2. Surprisingly, the best Google frequency estimates for this sample of stimuli seem to be those from shortly after 1800! As in Figure 1, there is an increase in predictivity from the beginning of the twentieth century to the beginning of the twenty-first century.
3. Most importantly, however, the increase seems to be very similar for the 1989 study and the 2007 replication. There is no decline in variance accounted for in the Seidenberg and Waters (1989) data toward the end of the curve (30 years after the study was run), suggesting that the increased representativeness of the corpus texts in recent years is a more important factor than the time of the experiment.
Another way to examine whether the year published has practical relevance for psycholinguists is to compare the results of two participant groups that differ in age. Two such studies were published by Balota et al. (2004; see also Spieler and Balota, 1997, 2000). In these studies, a group of young adults (mean age early 20) and a group of old adults (mean age over 70) took part in a lexical decision task4. It might be argued that old participants are more influenced by “old” frequencies than young participants. Indeed, Brysbaert and New (2009, Footnote 6) reported some evidence for this possibility. When they compared word frequency estimates based on films before 1990 to word frequency estimates based on films after 1990, they observed that the pre-1990 frequencies explained 3% less of the variance in the lexical decision times of the young participants of Spieler and Balota, but 1.5% more in the lexical decision times of the old participants.
Figure 4 shows the percentages of variance explained in the lexical decision latencies of the young and the old participants by the Google American English frequency estimates. As in Figure 3, the two curves are largely the same, although the increase in predictivity over the last 30–40 years seems to be slightly bigger for the young participants than for the old. This pattern again suggests that the improved predictivity of the Google ngram frequencies in recent years has largely to do with the quality of the corpus, although there is a hint of an effect due the changes in word use over time. In this respect, it will be interesting to see how the patterns of results for the various RT databases evolve over the coming decades (centuries), provided that the Google Books ngrams are regularly updated.
Figure 4. Percentages of variance explained by the Google American English ngrams in the lexical decision latencies of Spieler and Balota. Top: data for the young participants; Bottom: data for the old participants. Horizontal lines: Percentages of variance explained by SUBTLEX-US. The patterns are similar for the English Fiction ngrams.
Conclusion
Despite the enormous size of the corpus, a thoughtless use of the Google word ngrams is likely to result in a suboptimal measure of word frequency for word recognition research based on lexical decision and word naming.
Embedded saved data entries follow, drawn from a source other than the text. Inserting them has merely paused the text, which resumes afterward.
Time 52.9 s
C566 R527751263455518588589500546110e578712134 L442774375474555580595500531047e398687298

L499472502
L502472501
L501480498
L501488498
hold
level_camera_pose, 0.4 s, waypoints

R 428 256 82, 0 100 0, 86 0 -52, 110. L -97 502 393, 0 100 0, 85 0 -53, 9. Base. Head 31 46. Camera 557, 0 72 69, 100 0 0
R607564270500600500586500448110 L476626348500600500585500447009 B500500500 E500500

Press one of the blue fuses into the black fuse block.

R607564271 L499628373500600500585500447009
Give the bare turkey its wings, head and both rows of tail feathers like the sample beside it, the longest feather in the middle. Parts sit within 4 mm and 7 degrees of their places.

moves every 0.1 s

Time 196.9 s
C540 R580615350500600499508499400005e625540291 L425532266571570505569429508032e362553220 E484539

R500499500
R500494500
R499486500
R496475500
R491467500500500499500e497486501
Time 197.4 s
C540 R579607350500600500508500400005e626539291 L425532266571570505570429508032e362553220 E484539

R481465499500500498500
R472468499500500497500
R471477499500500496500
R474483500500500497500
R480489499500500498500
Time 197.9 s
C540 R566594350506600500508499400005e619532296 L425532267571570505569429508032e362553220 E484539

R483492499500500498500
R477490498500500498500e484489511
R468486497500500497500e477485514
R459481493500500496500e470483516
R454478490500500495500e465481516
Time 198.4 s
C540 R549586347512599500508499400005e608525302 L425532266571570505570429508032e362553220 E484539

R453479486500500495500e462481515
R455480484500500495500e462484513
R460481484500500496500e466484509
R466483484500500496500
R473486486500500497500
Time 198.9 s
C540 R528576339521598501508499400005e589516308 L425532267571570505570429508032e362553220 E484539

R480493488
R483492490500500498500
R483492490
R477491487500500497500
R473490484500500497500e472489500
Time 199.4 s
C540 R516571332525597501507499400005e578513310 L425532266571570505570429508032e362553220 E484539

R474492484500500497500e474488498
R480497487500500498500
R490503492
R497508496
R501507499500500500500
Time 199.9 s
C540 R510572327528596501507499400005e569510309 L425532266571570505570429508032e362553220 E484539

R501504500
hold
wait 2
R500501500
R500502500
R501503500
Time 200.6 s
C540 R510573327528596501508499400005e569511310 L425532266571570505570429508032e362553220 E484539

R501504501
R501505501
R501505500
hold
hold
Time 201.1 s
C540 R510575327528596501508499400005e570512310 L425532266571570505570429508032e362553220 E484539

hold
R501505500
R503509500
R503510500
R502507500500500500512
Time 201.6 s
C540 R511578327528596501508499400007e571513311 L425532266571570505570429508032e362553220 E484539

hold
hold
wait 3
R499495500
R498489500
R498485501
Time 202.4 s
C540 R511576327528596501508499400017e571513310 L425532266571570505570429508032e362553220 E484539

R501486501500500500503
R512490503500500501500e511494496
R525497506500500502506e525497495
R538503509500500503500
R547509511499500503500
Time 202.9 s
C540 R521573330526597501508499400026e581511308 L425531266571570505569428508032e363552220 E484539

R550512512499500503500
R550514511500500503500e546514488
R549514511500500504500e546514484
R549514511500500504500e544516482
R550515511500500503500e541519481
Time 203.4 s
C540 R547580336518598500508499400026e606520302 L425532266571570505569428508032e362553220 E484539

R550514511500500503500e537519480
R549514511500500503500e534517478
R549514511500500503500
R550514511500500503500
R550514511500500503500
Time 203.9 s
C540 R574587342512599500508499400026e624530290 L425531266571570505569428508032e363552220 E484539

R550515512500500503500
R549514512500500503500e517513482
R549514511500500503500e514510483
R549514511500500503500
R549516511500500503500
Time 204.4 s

As our analyses show, frequency estimates based on the complete corpus are worse than frequency estimates based on the years 2004–2007. Further improvements (at least for the prediction of RTs) can be made by using the English Fiction corpus rather than the American English corpus. The most likely reason for these findings is that old books and non-fiction books are not very representative for the type of language read by undergraduate students.
At the same time it is remarkable that even the best Google frequencies are not better predictors of RTs (which tend to be the more important variable in psycholinguistic research) than the SUBTLEX frequencies based on a much smaller corpus. The better performance of SUBTLEX was true not only for experiments with student participants, but also for Balota et al.’s (2004) study with old adults (Figure 4). This means that word frequency in psycholinguistic word recognition experiments is still best controlled on the basis of subtitle frequencies (possibly in combination with a written frequency measure; Brysbaert and New, 2009). Subtitle frequencies are available for French (New et al., 2007), Chinese (Cai and Brysbaert, 2010), Spanish (Cuetos et al., 2011), and can easily be compiled for other languages.
The recent Google word frequencies are more predictive for word recognition times than the older ones. The main reason for this seems to be that the books entered in the Google books database after 2000 are more representative of everyday language. We did not find convincing evidence for enhanced predictive power of the frequencies around the time of testing (Figure 3), maybe because the time period that could be investigated (between 1989 and 2007) was too short. We did not find a drop in the predictivity of the more recent frequency estimates for old participants either, as had been reported for the subtitle frequencies by Brysbaert and New (2009, Footnote 6). The fact that frequencies based on recent books are better than those based on older books means that the Google English One Million corpus is the worst corpus to use for psycholinguistic research, because this corpus equates the number of words across time and, therefore, includes less recent books than the other corpora.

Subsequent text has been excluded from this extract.